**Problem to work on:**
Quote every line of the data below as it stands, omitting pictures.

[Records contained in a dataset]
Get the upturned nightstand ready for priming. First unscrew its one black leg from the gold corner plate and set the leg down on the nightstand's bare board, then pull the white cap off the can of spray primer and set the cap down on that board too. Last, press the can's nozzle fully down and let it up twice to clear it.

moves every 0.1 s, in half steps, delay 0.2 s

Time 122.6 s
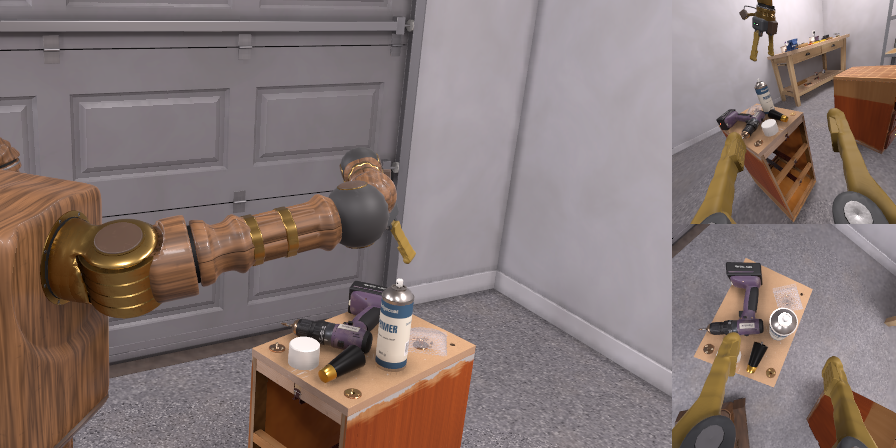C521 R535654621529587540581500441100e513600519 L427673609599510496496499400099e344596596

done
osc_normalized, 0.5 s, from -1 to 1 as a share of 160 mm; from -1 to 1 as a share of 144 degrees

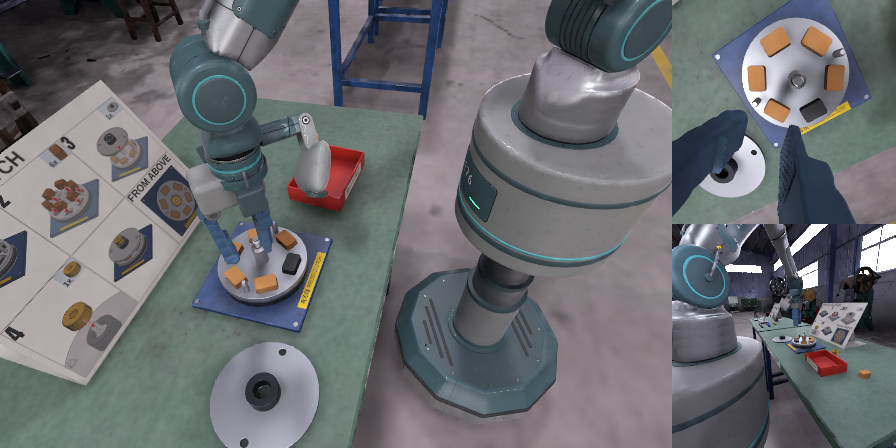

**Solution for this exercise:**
Get the upturned nightstand ready for priming. First unscrew its one black leg from the gold corner plate and set the leg down on the nightstand's bare board, then pull the white cap off the can of spray primer and set the cap down on that board too. Last, press the can's nozzle fully down and let it up twice to clear it.

moves every 0.1 s, in half steps, delay 0.2 s

Time 122.6 s
C521 R535654621529587540581500441100e513600519 L427673609599510496496499400099e344596596

done
osc_normalized, 0.5 s, from -1 to 1 as a share of 160 mm; from -1 to 1 as a share of 144 degrees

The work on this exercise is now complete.